The researchers call this phenomenon the P9 switch. The current study shows that the amino acid at beta-57 position determines which clone of CD4+ cells is activated and expanded for specific insulin peptide binding and destruction.
This type of T cell recognition could be the basis for autoimmune disorders like celiac disease that are closely linked to such beta-57 aspartic acid-substituted MHC molecules. However, there were no MHC tetramers that could be used to test this hypothesis. The researchers therefore synthesized I-Ag7 tetramers that could bind either of the two types of the Ins9–23 peptide, to test the P9 switch model in T1D.The Ins12–20 peptide has a glycine at P9, while Ins13–21 has a P9 glutamic acid residue.
Normally T cells recognize insulin only after it has been broken down within the antigen presenting cells APCs) into Ins13-21 peptide. However, there is another insulin peptide fragment, Ins12-20, that is not presented by APCs because these cells eliminate it. These are normally presented only when beta cell crinosomes partially break down insulin molecules to fragments and then release them. When the P9 switch is present, T cells are able to recognize these fragments and initiate insulin attack.
If the P9 switch theory is correct, there should be more CD4+ T cells that recognize the peptide-MHC complexes with neutral amino acids at P9. This has been confirmed by earlier studies by the same researchers. Secondly, such T cells should be activated earlier than those which respond to MHC containing either aspartic acid or glutamate residues, because of charge-based interactions.
At the very beginning of the autoimmune response to insulin, the T cells that were mainly seen were the anti-Ins12-20 T cells, which require a P9 switch to recognize the peptide. When aspartic acid was added back at position 57 of the I-Ag7 in vivo, these T cells disappeared.
The study suggests that the P9 switch is more important in initiating an early burst of insulin destruction rather than the progression of T1DM. The P9 switch allows T cell binding to the insulin antigen, facilitating T cell infiltration and autoimmune insulin destruction.

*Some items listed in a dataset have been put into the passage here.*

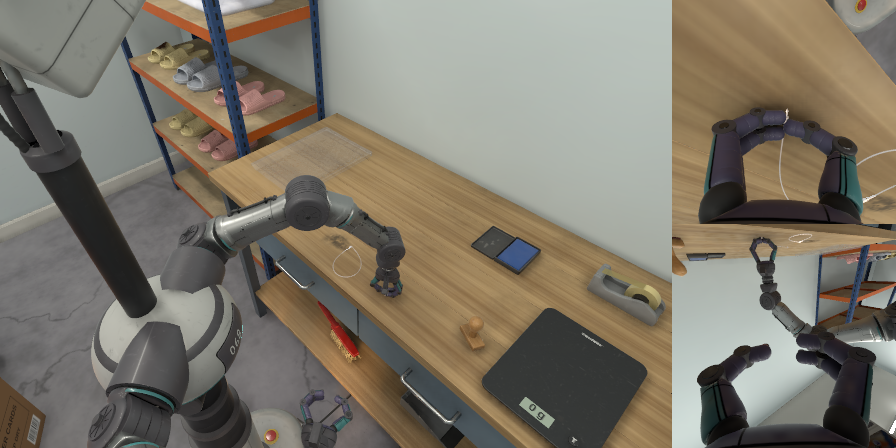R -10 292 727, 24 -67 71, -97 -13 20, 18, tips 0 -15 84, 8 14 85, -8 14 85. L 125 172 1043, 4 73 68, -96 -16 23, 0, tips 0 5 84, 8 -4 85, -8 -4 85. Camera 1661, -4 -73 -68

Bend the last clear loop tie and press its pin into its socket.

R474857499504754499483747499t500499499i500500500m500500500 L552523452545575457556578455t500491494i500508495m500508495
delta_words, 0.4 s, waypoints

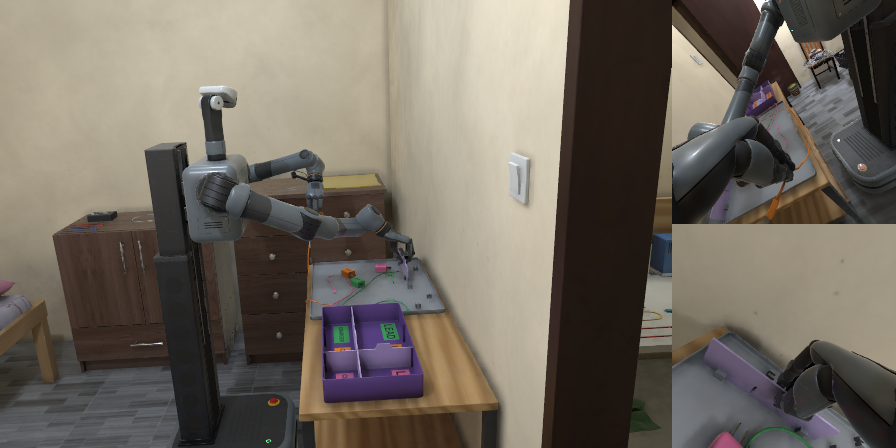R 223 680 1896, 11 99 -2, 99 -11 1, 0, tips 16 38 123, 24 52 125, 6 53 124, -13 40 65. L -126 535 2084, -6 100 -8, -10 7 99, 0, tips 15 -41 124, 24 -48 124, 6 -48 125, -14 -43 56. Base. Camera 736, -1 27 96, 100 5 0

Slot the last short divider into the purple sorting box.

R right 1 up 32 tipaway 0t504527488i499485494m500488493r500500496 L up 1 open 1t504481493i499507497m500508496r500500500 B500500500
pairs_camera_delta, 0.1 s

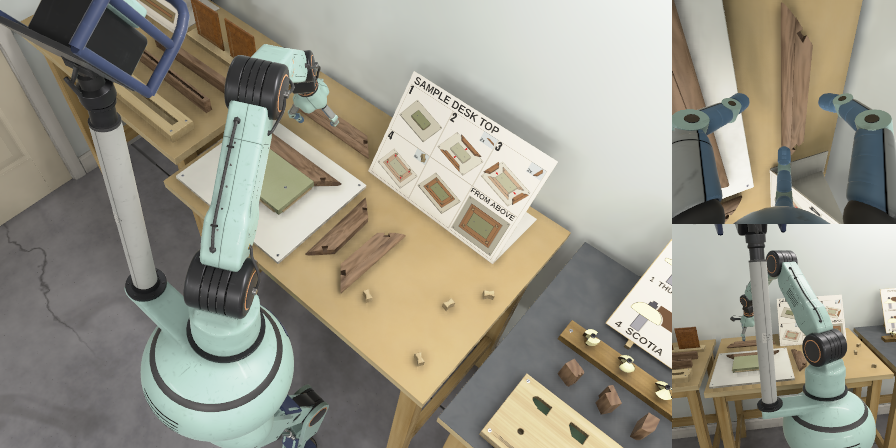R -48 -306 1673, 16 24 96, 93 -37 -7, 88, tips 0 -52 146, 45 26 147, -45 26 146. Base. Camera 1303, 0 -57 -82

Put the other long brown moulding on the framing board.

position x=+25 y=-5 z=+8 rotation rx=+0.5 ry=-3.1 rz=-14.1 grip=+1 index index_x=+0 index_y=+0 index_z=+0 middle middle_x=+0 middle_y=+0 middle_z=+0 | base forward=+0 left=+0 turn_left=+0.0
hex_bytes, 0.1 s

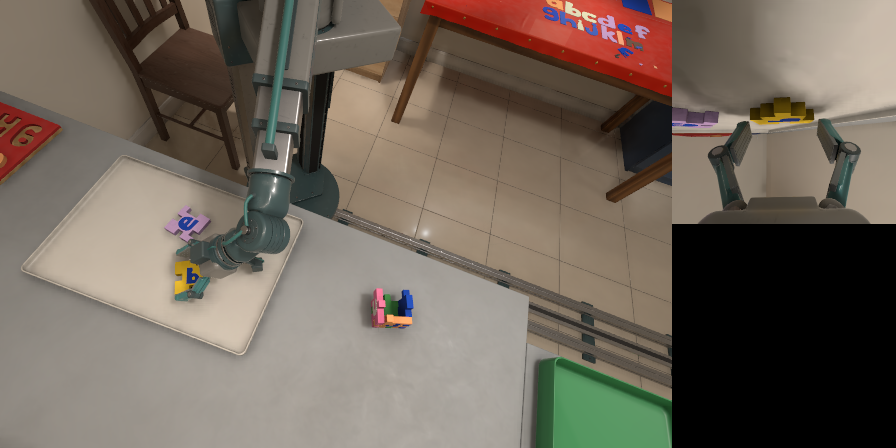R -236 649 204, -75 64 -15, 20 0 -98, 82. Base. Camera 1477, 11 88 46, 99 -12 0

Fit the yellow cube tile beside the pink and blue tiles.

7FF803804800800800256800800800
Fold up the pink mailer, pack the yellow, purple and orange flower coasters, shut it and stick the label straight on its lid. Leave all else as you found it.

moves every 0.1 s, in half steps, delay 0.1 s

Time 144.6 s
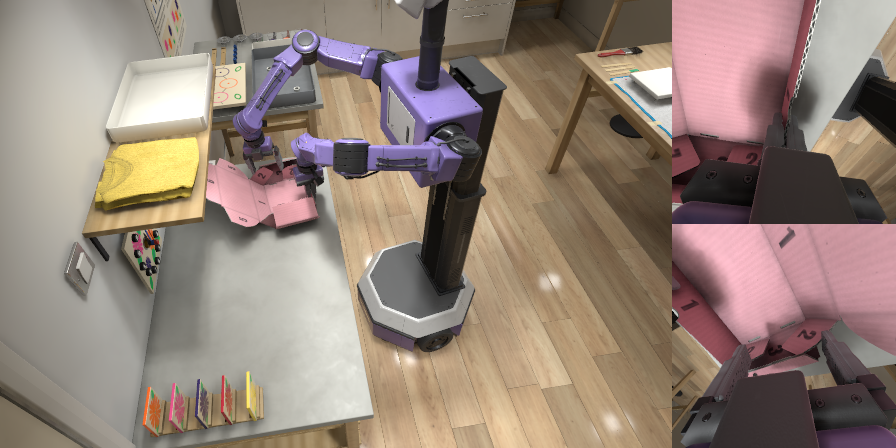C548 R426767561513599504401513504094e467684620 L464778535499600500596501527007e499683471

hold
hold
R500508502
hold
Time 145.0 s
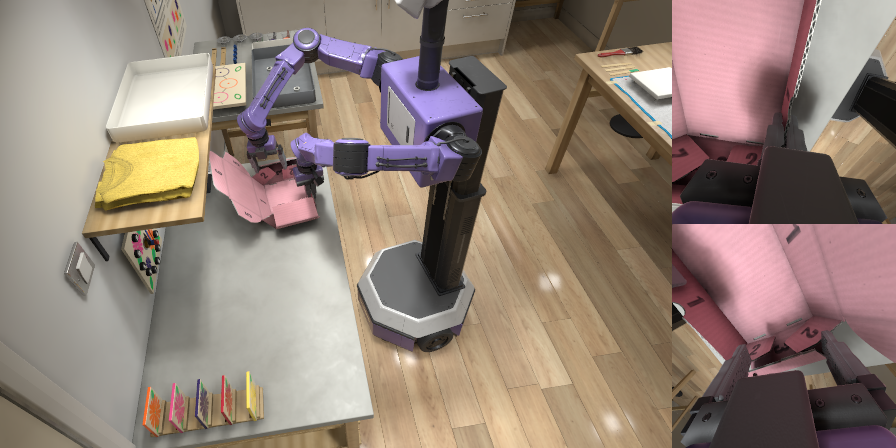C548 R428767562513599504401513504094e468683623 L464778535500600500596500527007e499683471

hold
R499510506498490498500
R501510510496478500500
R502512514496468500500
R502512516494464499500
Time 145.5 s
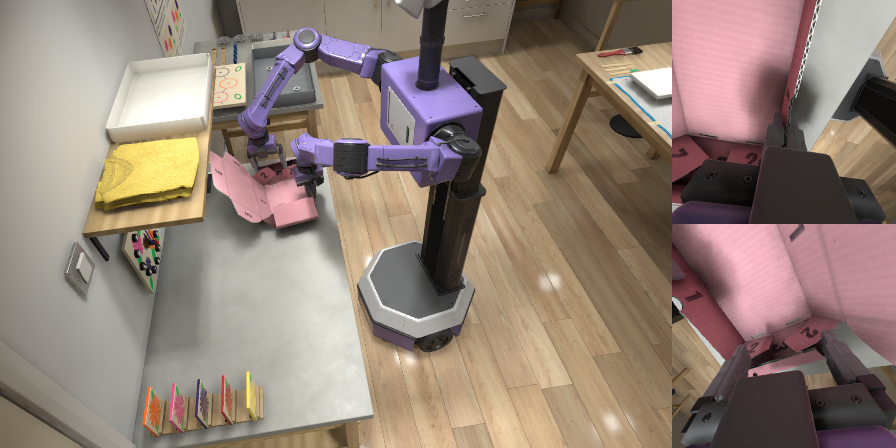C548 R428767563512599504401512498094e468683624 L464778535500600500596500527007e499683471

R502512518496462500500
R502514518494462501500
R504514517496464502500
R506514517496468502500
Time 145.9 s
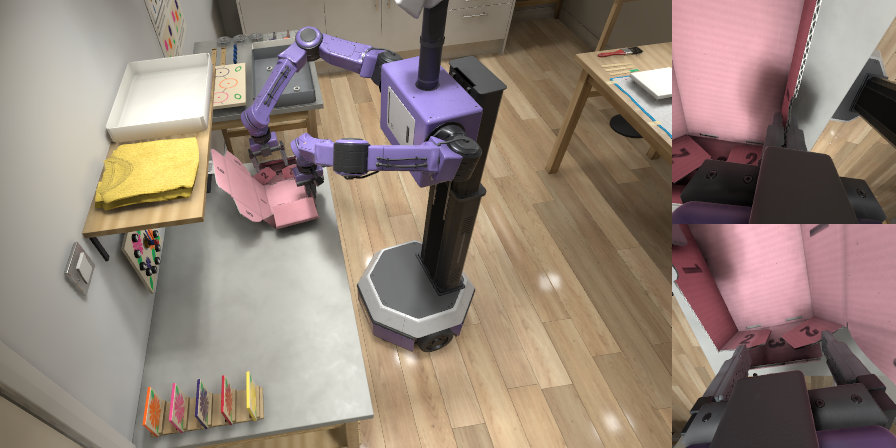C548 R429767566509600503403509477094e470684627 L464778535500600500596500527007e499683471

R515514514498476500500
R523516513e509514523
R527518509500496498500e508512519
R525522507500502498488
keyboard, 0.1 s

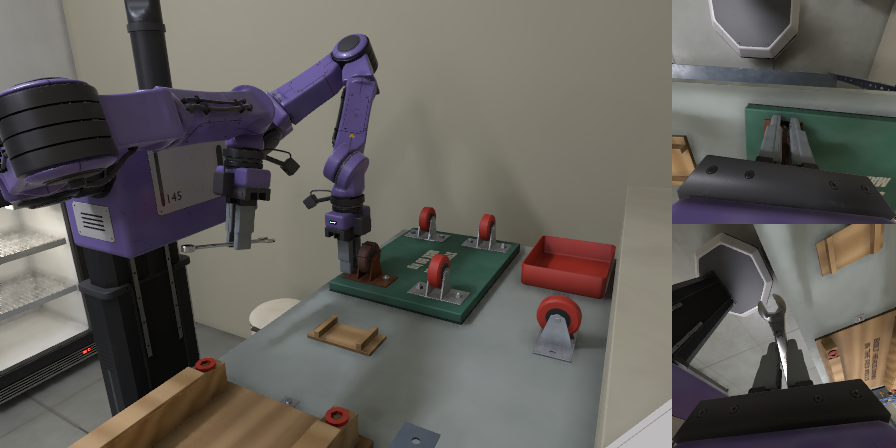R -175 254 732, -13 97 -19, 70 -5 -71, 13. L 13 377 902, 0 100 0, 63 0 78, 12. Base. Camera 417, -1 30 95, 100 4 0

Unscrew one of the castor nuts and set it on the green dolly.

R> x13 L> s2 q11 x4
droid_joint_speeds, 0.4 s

Since every kind of insulin, and its breakdown and mis-synthesis products, is present around the islets, autoimmunity to insulin is most likely to evolve here. The researchers used specific patterns of gene expression to find out where the anti-insulin T cells were produced. Formerly, many thought these might be coming from the pancreatic lymph nodes. However, they found that T cell receptor signaling and T cell expansion occur only in the islet and not in the lymph nodes of the pancreas. Both T helper and T regulatory cells were involved in T cell infiltration of the pancreatic islets.
This study helps understand the role of MHC II molecules in causing autoimmune diabetes. It is possible that small molecule drugs or antibodies that can block the binding capability of the beta-57 position of HLA-DQ8 could prevent the onset of this disease.
The report appeared in the journal Science Immunology on August 30, 2019.